What to Say About Infertility

February 9, 2010

 

Rachel P. writes:

I have spent some time on your blog and find it interesting. I do, however, think there is little offered to the infertile woman in your piece “The Locked Door of Infertility.” Children and family life are in many ways the cornerstone of modern devout Christian identity. It’s really not enough to say, in essence, to the infertile woman: “That’s unfortunate. It would be so nice if infertility didn’t happen. Good luck with that; I’ll be praying for you to be able to resolve this problem.
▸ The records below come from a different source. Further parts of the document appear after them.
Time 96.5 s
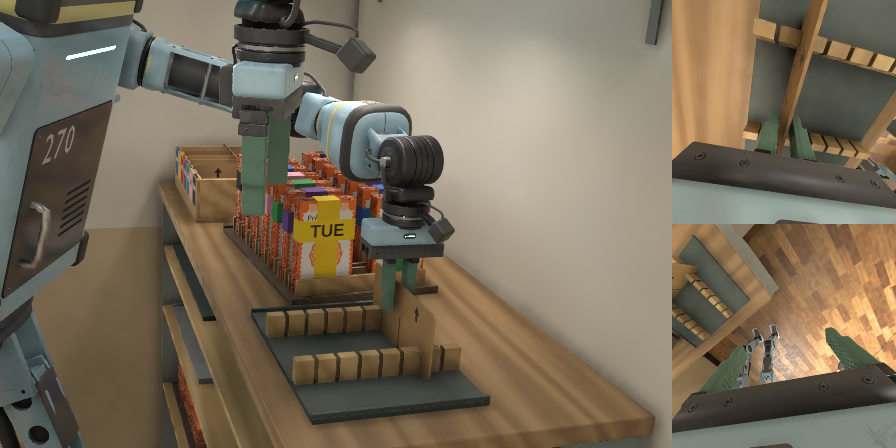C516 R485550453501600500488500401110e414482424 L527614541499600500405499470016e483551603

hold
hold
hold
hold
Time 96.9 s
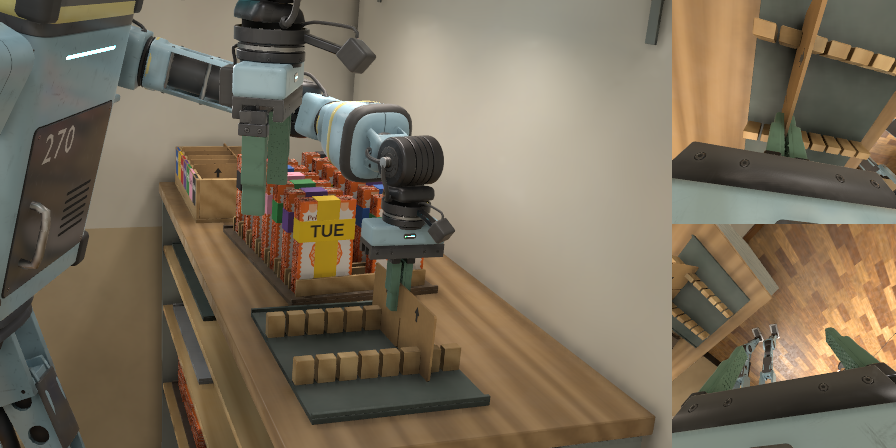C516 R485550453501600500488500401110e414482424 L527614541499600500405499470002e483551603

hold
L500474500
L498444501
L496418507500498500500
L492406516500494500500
But, by the way, don’t even think of going in the directions of infertility treatments (beyond diagnosis and hormone stimulation), international adoption, or surrogacy because they are completely immoral/unethical.” The instinct to reproduce and/or raise children is very strong in women and infertility is emotionally ravaging. Given no practical moral solution or suggestion, many women will do what they think is necessary to solve their individual dilemmas.
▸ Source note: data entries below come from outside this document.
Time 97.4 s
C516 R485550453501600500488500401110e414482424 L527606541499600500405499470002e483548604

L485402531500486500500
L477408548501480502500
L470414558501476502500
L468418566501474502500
Being infertile challenged my whole worldview, made me question the way I looked at many of my established beliefs. My process took years; I am only now, a decade later, standing on the other side, not entirely resigned yet to the outcome, but more or less accepting it. In that ten years I spent hours and hours pondering the nature of suffering, fairness in an unfair world, vocation, and what the concept of family means when children are not readily conceived. I will admit I spent my share of hours navel gazing, shaking my fist, and crying. I will also admit my fate is by far not the worst one. It has still been terribly, terribly painful. There has got to be something more of substance to say to people who are going through it, some further support to be given.

Laura writes:

My piece “The Locked Door of Infertility” was not a comprehensive look at the issue of infertility. It was about two things and two things only. One, infertility is the most unsettling spiritual experience, short of extreme illness, that a woman can face, the greatest of all challenges to her identity and fundamental beliefs. It is precisely as you say, emotionally ravaging, and can be similarly crushing for a man, reaching into a dark part of the soul many people have the great fortune never to encounter. Two, feminism is callous to the pain of infertility. 
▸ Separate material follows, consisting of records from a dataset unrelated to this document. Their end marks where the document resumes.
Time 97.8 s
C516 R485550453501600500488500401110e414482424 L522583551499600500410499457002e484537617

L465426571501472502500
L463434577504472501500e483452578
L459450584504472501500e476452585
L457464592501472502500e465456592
That is all this very short piece was about. I don’t think my tone was one of, “Well, hey, good luck with that and goodbye.” It was an acknowledgement of how deep the pain runs, written from the perspective of a personal encounter with it. 

I have never written anywhere about the immorality of infertility treatments. It’s not something I have addressed. I have written about international adoption, but have never said it is categorically wrong. I have stated that this widespread practice is highly problematic, much more so than is generally acknowledged. It needs to be approached with far more caution, especially in the case of transracial adoption. 

I have described in other posts what I consider to be the best solution to the increasing problem of infertility in America: an end to legal abortion and a more accepting attitude of pregnancy and adoption for young, unmarried women. This would dramatically increase the numbers of available children to adopt. Also, traditional ethics reduce the rate of sexually transmitted diseases, one of the major causes of infertility today, and encourage early marriage, which also decreases infertility.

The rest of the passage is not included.